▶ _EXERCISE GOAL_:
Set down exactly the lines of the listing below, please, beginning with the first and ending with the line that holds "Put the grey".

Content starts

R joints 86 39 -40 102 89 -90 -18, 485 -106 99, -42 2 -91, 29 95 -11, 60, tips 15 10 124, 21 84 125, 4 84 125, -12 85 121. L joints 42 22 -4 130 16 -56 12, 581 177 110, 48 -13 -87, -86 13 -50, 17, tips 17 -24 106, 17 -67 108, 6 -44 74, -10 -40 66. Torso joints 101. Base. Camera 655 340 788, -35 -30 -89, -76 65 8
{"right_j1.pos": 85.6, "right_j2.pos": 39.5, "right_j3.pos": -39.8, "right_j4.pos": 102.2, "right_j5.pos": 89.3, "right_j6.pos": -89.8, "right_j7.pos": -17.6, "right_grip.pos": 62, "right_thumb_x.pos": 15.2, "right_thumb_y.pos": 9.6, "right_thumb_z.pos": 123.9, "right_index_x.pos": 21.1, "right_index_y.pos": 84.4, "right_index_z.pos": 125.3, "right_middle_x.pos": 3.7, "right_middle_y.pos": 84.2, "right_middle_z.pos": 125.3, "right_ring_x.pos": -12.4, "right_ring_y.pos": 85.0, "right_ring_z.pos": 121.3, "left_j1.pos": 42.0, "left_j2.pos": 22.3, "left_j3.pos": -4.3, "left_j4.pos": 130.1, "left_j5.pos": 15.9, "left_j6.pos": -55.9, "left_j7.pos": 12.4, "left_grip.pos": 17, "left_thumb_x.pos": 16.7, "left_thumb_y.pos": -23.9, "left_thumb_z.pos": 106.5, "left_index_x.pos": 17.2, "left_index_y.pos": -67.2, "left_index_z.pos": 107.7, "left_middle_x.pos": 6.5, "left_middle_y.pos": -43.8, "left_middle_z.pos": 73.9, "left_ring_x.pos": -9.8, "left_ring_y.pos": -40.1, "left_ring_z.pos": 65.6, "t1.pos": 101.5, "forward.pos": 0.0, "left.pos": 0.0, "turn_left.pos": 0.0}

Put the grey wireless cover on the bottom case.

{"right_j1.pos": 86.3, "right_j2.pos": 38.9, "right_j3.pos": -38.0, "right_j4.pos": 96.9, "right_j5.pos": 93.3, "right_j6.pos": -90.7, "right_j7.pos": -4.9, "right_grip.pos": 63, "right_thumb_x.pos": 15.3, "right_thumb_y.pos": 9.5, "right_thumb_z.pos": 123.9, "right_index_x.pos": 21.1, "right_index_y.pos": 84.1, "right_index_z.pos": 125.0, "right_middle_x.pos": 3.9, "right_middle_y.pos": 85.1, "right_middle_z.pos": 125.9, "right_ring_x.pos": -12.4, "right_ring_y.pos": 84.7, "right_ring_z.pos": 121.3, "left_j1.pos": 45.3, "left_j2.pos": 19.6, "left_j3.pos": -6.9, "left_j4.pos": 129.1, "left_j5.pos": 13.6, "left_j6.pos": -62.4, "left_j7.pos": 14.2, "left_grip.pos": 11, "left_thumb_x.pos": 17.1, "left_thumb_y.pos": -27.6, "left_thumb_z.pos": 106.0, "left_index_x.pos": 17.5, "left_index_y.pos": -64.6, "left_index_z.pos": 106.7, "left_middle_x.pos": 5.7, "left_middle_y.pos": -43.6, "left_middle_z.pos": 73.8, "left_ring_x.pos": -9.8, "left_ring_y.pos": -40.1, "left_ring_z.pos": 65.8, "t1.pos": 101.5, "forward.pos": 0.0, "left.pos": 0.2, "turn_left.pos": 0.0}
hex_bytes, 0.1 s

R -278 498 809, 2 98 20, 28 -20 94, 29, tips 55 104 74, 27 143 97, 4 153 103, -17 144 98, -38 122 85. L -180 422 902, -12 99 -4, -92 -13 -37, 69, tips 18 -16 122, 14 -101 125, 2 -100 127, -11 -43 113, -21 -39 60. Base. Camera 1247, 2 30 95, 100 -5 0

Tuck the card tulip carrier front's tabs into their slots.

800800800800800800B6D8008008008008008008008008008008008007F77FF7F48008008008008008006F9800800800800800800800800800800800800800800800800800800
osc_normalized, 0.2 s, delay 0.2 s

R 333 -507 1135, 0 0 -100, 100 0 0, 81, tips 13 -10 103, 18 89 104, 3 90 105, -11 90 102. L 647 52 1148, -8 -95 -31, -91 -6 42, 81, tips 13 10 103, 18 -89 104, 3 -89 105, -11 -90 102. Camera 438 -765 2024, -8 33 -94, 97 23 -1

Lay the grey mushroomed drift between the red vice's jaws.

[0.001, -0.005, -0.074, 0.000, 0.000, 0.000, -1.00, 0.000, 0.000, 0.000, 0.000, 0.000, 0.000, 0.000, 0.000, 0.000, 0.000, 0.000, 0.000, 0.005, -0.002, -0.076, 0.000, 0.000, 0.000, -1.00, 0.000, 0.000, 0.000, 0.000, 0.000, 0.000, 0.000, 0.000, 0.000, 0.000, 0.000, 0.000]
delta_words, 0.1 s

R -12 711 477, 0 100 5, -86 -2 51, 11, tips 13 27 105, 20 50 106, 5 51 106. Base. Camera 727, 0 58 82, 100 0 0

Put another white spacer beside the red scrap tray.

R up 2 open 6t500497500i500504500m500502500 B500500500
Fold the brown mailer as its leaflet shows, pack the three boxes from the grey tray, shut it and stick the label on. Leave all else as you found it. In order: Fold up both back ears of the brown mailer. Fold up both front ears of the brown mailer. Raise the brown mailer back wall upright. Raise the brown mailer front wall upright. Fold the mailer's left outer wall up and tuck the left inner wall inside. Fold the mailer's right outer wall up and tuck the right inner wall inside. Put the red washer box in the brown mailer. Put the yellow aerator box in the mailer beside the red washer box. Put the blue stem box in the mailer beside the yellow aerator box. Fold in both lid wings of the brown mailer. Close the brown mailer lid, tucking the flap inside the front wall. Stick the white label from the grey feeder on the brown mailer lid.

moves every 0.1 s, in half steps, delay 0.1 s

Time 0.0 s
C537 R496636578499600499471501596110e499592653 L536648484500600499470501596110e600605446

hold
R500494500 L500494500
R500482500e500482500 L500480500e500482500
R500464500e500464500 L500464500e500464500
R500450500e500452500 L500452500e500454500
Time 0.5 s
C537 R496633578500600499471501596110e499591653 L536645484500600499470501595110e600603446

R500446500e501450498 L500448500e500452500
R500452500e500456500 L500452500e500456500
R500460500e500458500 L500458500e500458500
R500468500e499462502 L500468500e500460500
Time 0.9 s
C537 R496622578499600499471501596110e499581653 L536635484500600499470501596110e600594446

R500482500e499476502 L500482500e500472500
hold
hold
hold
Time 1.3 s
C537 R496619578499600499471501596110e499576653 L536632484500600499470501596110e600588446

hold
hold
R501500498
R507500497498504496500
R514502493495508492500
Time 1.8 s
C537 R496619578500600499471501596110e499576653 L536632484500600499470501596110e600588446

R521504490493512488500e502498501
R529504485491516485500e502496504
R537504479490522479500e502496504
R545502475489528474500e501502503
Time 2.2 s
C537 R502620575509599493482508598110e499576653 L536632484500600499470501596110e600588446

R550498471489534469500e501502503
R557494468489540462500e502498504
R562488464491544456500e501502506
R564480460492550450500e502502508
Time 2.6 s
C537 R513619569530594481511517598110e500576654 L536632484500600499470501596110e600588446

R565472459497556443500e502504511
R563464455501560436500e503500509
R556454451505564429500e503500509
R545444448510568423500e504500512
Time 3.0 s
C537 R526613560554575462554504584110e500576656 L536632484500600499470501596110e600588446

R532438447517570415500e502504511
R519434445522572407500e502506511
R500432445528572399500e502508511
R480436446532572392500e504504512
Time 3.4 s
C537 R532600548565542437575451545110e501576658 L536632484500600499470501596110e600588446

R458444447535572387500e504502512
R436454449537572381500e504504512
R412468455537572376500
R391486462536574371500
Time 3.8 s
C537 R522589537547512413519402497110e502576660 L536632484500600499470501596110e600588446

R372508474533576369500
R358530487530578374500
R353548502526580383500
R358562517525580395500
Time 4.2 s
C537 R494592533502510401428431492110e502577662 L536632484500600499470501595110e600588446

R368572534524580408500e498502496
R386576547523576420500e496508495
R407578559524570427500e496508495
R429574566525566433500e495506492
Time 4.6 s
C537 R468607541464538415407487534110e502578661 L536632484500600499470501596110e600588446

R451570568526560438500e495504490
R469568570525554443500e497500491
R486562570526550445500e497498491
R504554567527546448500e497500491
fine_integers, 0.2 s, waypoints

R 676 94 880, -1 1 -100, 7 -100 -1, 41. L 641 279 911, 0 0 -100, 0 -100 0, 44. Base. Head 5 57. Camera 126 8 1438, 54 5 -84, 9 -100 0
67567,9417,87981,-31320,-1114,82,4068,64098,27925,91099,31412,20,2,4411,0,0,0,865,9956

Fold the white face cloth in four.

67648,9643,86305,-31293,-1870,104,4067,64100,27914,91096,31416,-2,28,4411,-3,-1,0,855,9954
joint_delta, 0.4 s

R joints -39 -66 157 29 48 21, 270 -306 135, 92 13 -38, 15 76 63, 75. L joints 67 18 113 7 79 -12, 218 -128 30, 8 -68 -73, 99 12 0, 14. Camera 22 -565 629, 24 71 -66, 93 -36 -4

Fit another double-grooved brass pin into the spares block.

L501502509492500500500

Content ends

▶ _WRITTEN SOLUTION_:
R joints 86 39 -40 102 89 -90 -18, 485 -106 99, -42 2 -91, 29 95 -11, 60, tips 15 10 124, 21 84 125, 4 84 125, -12 85 121. L joints 42 22 -4 130 16 -56 12, 581 177 110, 48 -13 -87, -86 13 -50, 17, tips 17 -24 106, 17 -67 108, 6 -44 74, -10 -40 66. Torso joints 101. Base. Camera 655 340 788, -35 -30 -89, -76 65 8
{"right_j1.pos": 85.6, "right_j2.pos": 39.5, "right_j3.pos": -39.8, "right_j4.pos": 102.2, "right_j5.pos": 89.3, "right_j6.pos": -89.8, "right_j7.pos": -17.6, "right_grip.pos": 62, "right_thumb_x.pos": 15.2, "right_thumb_y.pos": 9.6, "right_thumb_z.pos": 123.9, "right_index_x.pos": 21.1, "right_index_y.pos": 84.4, "right_index_z.pos": 125.3, "right_middle_x.pos": 3.7, "right_middle_y.pos": 84.2, "right_middle_z.pos": 125.3, "right_ring_x.pos": -12.4, "right_ring_y.pos": 85.0, "right_ring_z.pos": 121.3, "left_j1.pos": 42.0, "left_j2.pos": 22.3, "left_j3.pos": -4.3, "left_j4.pos": 130.1, "left_j5.pos": 15.9, "left_j6.pos": -55.9, "left_j7.pos": 12.4, "left_grip.pos": 17, "left_thumb_x.pos": 16.7, "left_thumb_y.pos": -23.9, "left_thumb_z.pos": 106.5, "left_index_x.pos": 17.2, "left_index_y.pos": -67.2, "left_index_z.pos": 107.7, "left_middle_x.pos": 6.5, "left_middle_y.pos": -43.8, "left_middle_z.pos": 73.9, "left_ring_x.pos": -9.8, "left_ring_y.pos": -40.1, "left_ring_z.pos": 65.6, "t1.pos": 101.5, "forward.pos": 0.0, "left.pos": 0.0, "turn_left.pos": 0.0}

Put the grey wireless cover on the bottom case.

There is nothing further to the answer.